Cellulare di Ahmed ritrovato a Torre vicino al Brenta, scattate le ricerche con i pompieri

Sono scattate questa mattina le ricerche da parte della Polizia e dei Vigili del Fuoco a Torre e lungo il fiume Brenta di Ahmed Jouider. Il suo cellulare è stato ritrovato, abbandonato, nei pressi del ponte pedonale che collega il quartiere di Torre a Cadoneghe.
Lo scorso giovedì è uscito dalla sua casa, a Mortise, poco prima delle 22. Ha salutato mamma e sorella, ha inforcato la bici vecchi bici rossa che era solito usare ed ha fatto perdere le sue tracce poco prima della mezzanotte quando ha spento il telefono: da quel momento tutti cercano il 15enne, nato a Padova da una famiglia di origini marocchine.
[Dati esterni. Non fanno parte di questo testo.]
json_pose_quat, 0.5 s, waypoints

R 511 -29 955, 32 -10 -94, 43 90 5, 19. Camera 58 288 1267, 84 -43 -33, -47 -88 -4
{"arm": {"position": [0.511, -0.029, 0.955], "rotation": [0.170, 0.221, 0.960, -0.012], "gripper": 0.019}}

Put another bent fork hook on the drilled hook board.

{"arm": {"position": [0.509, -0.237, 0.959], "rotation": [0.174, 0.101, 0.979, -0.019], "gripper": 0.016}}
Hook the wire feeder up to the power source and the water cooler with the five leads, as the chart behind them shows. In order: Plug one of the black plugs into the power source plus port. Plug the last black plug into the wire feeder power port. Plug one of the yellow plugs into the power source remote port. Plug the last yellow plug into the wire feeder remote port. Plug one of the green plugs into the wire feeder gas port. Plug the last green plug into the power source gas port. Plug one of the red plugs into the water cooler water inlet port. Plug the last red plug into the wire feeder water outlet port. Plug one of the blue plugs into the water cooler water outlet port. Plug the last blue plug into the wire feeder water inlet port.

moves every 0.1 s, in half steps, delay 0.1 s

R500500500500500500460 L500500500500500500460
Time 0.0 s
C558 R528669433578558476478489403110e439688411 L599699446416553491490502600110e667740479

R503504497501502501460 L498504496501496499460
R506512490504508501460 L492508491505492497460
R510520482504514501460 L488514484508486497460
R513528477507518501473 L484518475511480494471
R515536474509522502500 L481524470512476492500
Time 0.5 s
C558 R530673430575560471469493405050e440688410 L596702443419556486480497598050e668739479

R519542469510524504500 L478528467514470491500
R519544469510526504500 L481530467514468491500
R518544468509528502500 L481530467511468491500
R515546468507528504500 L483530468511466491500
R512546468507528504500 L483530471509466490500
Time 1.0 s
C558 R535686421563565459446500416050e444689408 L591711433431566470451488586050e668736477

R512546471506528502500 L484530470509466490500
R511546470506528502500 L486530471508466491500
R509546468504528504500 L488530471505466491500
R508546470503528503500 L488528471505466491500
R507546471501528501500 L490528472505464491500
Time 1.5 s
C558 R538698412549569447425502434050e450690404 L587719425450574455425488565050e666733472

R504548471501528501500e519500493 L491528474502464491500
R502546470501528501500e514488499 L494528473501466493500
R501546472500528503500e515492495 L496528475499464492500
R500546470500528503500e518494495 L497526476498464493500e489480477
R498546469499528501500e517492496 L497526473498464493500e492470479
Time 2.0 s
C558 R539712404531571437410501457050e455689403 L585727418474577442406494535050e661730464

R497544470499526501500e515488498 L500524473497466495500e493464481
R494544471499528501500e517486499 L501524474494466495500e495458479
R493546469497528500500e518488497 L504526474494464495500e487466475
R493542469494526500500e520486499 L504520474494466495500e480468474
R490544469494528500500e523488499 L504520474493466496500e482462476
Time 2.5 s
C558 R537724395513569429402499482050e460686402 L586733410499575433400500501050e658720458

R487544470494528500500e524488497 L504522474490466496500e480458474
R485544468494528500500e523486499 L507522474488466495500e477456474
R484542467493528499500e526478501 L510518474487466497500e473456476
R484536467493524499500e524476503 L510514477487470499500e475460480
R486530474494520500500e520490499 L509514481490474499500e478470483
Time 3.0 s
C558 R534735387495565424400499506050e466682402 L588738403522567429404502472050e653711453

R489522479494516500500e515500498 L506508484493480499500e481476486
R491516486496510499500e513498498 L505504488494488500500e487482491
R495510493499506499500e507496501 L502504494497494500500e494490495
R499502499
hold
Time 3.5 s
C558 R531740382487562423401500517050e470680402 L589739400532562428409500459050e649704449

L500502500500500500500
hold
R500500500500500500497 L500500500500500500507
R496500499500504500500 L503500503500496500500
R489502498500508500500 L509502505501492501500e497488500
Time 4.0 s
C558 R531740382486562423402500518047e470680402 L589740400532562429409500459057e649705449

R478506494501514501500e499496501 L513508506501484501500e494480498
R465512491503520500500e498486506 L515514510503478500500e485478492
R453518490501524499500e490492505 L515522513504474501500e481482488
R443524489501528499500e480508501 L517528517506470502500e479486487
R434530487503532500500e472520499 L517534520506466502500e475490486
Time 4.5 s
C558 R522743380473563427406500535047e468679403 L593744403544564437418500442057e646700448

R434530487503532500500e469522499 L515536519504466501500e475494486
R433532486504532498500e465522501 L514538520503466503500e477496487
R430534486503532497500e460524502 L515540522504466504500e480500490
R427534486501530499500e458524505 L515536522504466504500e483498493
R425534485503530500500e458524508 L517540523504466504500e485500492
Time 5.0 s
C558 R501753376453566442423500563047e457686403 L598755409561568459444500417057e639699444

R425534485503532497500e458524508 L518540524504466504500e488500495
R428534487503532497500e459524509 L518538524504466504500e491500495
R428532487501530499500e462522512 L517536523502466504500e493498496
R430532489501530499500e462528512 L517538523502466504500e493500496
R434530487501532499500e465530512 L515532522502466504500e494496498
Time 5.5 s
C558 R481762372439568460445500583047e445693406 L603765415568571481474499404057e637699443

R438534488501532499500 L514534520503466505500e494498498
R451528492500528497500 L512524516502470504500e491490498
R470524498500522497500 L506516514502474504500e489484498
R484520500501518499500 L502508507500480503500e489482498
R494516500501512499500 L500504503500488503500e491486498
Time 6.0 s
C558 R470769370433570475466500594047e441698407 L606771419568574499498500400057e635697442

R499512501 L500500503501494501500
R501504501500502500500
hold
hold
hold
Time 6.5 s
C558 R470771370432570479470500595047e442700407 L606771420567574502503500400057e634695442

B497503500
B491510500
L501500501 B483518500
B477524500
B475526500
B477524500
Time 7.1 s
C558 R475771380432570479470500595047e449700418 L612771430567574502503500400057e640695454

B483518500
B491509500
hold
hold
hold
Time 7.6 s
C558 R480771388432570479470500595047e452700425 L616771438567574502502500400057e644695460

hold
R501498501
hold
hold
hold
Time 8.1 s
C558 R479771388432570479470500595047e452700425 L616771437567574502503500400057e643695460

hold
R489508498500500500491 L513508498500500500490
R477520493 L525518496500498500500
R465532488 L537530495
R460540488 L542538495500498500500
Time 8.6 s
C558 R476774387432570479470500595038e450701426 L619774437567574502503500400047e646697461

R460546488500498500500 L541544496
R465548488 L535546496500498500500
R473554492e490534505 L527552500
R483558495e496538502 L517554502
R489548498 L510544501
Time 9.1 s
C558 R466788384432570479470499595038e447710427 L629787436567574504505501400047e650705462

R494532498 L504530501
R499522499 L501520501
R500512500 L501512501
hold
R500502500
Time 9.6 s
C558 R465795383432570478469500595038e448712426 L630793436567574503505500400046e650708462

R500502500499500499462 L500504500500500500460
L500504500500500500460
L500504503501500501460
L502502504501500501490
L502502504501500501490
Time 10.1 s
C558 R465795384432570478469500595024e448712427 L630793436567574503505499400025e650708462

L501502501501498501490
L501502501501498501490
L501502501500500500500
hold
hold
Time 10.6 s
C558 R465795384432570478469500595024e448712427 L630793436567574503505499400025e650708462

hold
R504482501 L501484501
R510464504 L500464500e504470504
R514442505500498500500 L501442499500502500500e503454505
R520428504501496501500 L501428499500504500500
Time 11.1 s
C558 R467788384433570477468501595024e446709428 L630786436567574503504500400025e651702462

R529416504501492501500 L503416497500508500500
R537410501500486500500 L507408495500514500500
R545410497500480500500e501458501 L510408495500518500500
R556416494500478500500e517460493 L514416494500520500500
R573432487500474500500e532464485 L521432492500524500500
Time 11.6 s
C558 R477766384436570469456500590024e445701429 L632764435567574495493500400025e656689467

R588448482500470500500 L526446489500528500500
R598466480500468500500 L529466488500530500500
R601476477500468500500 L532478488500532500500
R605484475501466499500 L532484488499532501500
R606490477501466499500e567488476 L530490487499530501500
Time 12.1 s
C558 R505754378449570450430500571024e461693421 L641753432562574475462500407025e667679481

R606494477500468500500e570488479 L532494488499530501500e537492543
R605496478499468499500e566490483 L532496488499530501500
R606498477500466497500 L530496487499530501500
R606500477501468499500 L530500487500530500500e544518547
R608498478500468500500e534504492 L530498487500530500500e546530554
IL MESSAGGIO ALL’EX FIDANZATA
Quanto inquieta la sua famiglia è il messaggio inviato su WhatsApp all’ex fidanzatina prima di sparire: “Ora devo uscire. Ho delle questioni in sospeso con alcune persone. So che morirò, penso di sì. Oppure se non muoio avrò delle ferite, gravi. Ma penso che morirò”. Il ragazzo aveva chiesto all’ex fidanzata di “non far sentire a nessuno” il suo audio, spiegando che c’erano delle cose non risolte a cui doveva porre rimedio. O quantomeno provare ad affrontarle. Una circostanza ancora poco chiara, secondo gli investigatori: una situazione reale, e realmente pericolosa, o la necessità di attirare l’attenzione proprio dell’ex fidanzata?
L’APPELLO
“Torna Ahmed, ti prego, ti imploro, stiamo tutti male. Ti aspettiamo, ti prego fatti sentire” è l’appello che l’ex fidanzata avrebbe inviato al suo coetaneo. A riportarlo è il ‘mattino di Padova’ che spiega che la giovane è disperata. Il telefono di Ahmed Jouider risulta spento dalla mezzanotte del 22 aprile. La giovane al quotidiano racconta ancora: “Non so cosa pensare perché non ha fatto intendere di aver bisogno di aiuto, né di avere paura. Ha detto tutto in maniera tranquilla. Siamo rimasti in buoni rapporti, se era per attirare la mia attenzione dopo qualche ora sarebbe tornato, non avrebbe fatto durare tutto così a lungo. Questa cosa fa stare male me quanto tutta la sua famiglia e le persone che gli vogliono bene, non credo arriverebbe a tanto”.
L’ATTEGGIAMENTO
L’ex fidanzata, gli amici e la famiglia hanno riferito di non essersi mai accorti di atteggiamenti particolari da parte del ragazzo e che il gesto è stato totalmente inaspettato. Frequente l’Istituto Bernardi e non ha problemi. Con gli amici era solito trovarsi spesso davanti alla chiesa del Cristo Ristorto. L’ultima cella che ha agganciato il telefono del 15enne è in zona Torre. Sul fatto indaga la Polizia.
IL MESSAGGIO ALL’AMICO IN FRANCIA
Ahmed prima di sparire nel nulla ha inviato un messaggio anche al suo migliore amico che vive in Francia: “Ti voglio bene”. Poche parole, ricche di significato.
Insieme a lui anche gli amici del quartiere non sanno spiegarsi cosa possa essere successo.